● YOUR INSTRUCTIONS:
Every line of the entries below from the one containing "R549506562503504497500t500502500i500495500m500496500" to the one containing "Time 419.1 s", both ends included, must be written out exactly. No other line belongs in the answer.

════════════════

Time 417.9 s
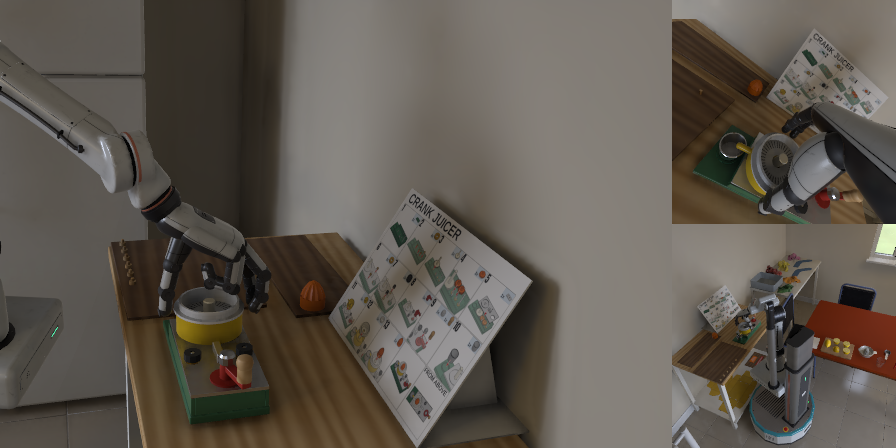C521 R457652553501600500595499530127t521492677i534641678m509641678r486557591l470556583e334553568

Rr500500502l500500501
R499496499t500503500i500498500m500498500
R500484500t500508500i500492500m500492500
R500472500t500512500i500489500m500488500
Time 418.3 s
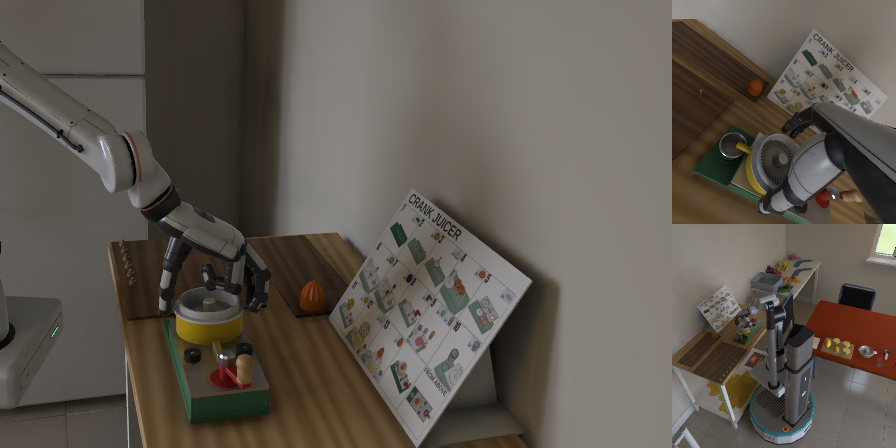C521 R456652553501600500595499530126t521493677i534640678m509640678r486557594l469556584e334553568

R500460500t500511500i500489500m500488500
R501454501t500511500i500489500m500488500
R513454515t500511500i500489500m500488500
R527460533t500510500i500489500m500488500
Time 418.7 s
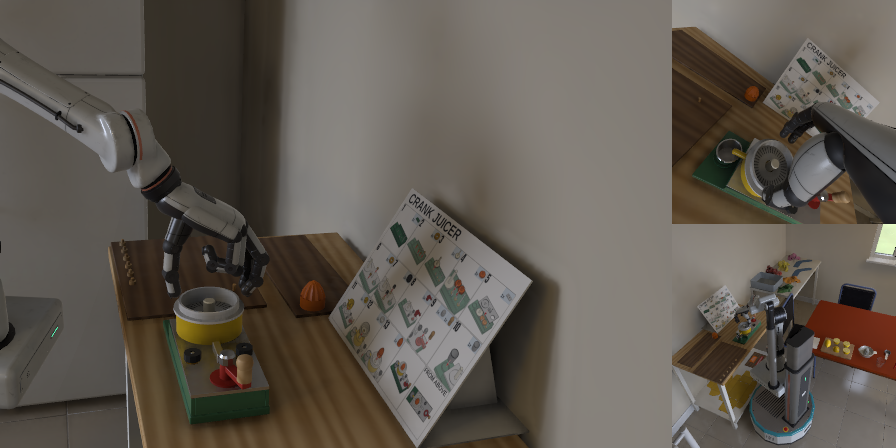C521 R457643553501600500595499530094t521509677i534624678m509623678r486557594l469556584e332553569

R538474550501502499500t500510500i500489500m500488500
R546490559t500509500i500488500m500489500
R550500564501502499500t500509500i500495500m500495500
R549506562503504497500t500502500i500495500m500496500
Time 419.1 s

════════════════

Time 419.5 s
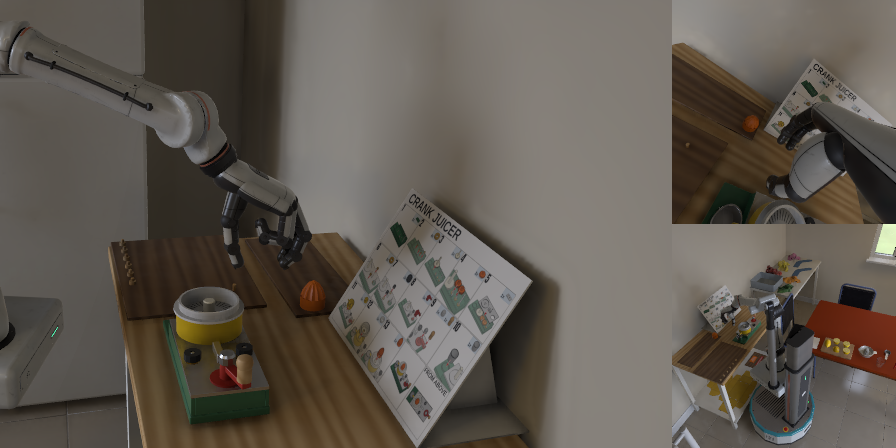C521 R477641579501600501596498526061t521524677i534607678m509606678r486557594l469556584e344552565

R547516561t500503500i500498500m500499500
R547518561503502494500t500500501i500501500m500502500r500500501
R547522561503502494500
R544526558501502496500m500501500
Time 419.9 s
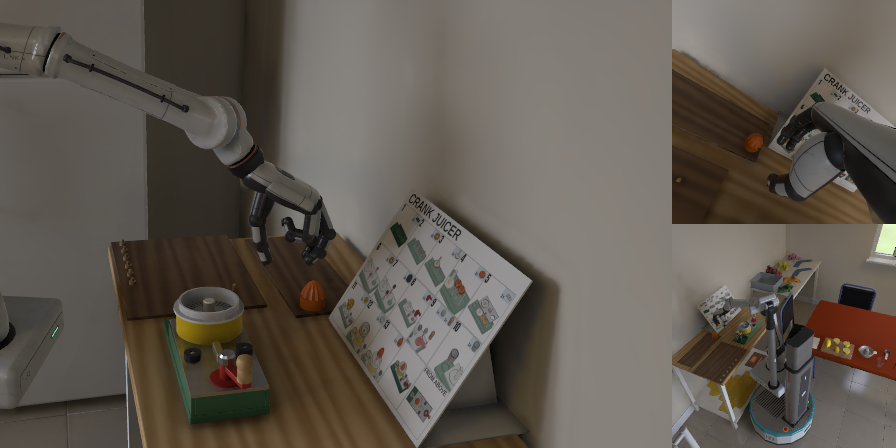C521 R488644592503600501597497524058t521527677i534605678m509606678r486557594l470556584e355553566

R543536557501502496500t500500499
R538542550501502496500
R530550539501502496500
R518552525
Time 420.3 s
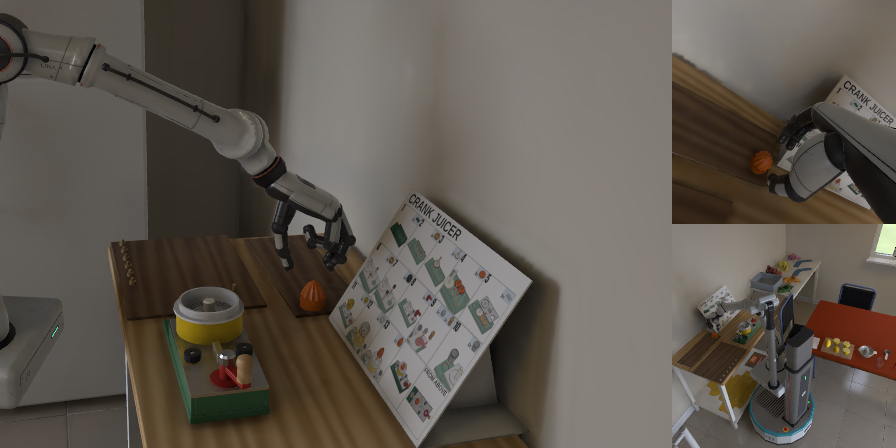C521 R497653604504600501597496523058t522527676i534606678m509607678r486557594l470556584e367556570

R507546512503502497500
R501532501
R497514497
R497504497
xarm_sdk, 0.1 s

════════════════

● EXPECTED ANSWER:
R549506562503504497500t500502500i500495500m500496500
Time 419.1 s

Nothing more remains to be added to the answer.